不多時,安王果然走來,房門打開著,他在門外說了聲:“我進來了!”
貞玉笑道:“進吧,沒人攔你!”
便見他背著手,施施然含笑跨進房來,一副彬彬有禮的紳士模樣。
明珠內心腹誹:在安王府可不見他這樣,芷蘅院裏除了內室還不曾發現他亂闖,不管是上房還是偏廳花房繡房,甚至剛建成不久的藥房,隻要是她在的地方,他都是不等通報直接就進了。看慣了他的野蠻行徑,今天見到他在表妹們麵前表現成這樣,才省悟他那樣隻是專對她的。記得開始時他好像也有過通報了才來,是在她變成“悍妃”之後,他才隨便起來,或許他覺得一個悍妃不值得受尊重吧!
管他呢,懶得尊重他,也沒巴望能得到他尊重!
安王和貞玉說了兩句話,直接走到明珠身邊,挨著她在榻沿坐下,伸手就抓起她交疊放在膝上的雙手:
“讓我看看!怎麼傷成這樣了,沒讓聽琴她們擦藥嗎?”
明珠僵了一下,眼見貞玉貞敏一人紅了臉含笑移開目光,一個臉變白直勾勾盯著他們看,便挪開身子,離他遠些:“不礙事!擦了藥的,晚上回去再擦一次,就好了!”
安王抓著她的手不放,輕輕撫摸著:“你不是有鹿皮手套嗎?傳繡時還記得穿戴,怎的撿藥材時反忘了?”
明珠笑道:“那時忘記了,又嫌來回去拿費時間,也沒想到就會劃著手,我已經很小心了!”
安王看著她的眼睛,很認真地說道:“草葉割傷總是在不知不覺間,你沒去過野外不知道,長在野地裏的花草特別硬利,輕輕一碰便能在肌膚上割一道口子,還不讓人察覺,等發現時已是成了傷痕。
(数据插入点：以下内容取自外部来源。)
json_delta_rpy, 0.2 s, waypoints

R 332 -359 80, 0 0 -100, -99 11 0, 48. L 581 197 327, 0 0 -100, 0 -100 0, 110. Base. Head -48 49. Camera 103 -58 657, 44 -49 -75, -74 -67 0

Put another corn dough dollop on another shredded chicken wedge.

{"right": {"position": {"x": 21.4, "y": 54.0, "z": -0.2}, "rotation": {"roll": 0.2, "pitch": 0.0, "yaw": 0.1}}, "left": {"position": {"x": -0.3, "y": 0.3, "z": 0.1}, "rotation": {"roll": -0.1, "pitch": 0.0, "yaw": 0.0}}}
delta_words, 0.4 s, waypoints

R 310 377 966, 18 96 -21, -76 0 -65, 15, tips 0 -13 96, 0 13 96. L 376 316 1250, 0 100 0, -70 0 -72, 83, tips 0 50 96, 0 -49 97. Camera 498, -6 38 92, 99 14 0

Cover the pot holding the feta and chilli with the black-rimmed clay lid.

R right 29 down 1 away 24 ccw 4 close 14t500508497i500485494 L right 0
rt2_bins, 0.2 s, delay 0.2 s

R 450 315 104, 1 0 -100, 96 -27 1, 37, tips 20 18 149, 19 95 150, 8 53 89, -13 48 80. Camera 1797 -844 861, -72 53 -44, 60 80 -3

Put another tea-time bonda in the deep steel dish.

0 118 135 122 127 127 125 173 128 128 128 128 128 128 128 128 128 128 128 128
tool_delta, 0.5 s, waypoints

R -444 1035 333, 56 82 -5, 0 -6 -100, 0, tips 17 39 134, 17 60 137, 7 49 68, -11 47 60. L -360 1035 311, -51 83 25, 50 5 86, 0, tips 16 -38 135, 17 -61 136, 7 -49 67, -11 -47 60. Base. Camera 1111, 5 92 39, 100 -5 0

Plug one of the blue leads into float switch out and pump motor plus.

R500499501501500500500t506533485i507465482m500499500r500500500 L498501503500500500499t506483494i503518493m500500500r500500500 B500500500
我給你尋幾個藥師,以後若再煉製丹藥,那些事都交給他們做去吧!”
明珠說:“芷蘅院怎會讓外人進來?還是男人!你若能尋得幾個女藥師來,我便省心了!”
安王楞了一下:“這個可難了,這世上女藥師少之又少,幾乎是沒有的!”
明珠一笑:“我不就是?你別管了,我以後自己小心就可以了!”
安王笑道:“你也算藥師了?倒是不錯得很,本朝第一位女藥師!”
明珠心有所動:“我不如到外邊去辦一個醫藥學堂,專收女弟子,三兩年之後,就會有若幹女藥師,然後弟子再收弟子……”
“對啊!”貞敏拍手道:“嫂嫂既懂醫藥,但憑一己之力終不能救得許多人,若是收了弟子,弟子再收弟子,若幹年後,就會有許多懂醫會治的人才,懸壺濟世,這是黎民百姓之福,女子之福啊!”
貞玉也點頭讚成:“我願意隨嫂嫂學醫,做第一個女弟子!”
安王見她們說得高興,板起臉:“都給我打住!王妃豈能拋頭露麵辦學堂收弟子?好好兒在家相夫教子才是正經!”
貞玉說:“代哥哥,我怎麼覺得你變了?這口氣很像太後娘娘在說話呢!”
安王瞪了她一眼:“你是不是我妹妹,怎不幫著我?你嫂嫂若是出去辦學堂,一天見不著影子,誰打理王府?誰來管你哥哥?”
明珠終於趁了個隙抽回自己的手,隨口說:“這個不用擔心,王府不是有側妃在嗎?還可以再娶一位側妃回來,一個管家,一個管人,就全了!”
貞玉睜大了眼睛,貞敏舉起衣袖掩嘴而笑,眼睛卻看著安王,安王不再說什麼,由著明珠收回手去,他卻長臂一伸摟住她的腰,知道她有點蠻力和小招數,刻意使了勁,挾持著她一起站起來,說道:
“我們到前堂去吧,皇祖母像是醒了呢!”
明珠待要掙紮,安王索性用了兩隻手,兩人看去就像是在擁抱似的,貞玉拉了貞敏趕緊往外走,人家新婚夫婦恩愛甜蜜,卿卿我我,她們可不好意思在旁邊看著。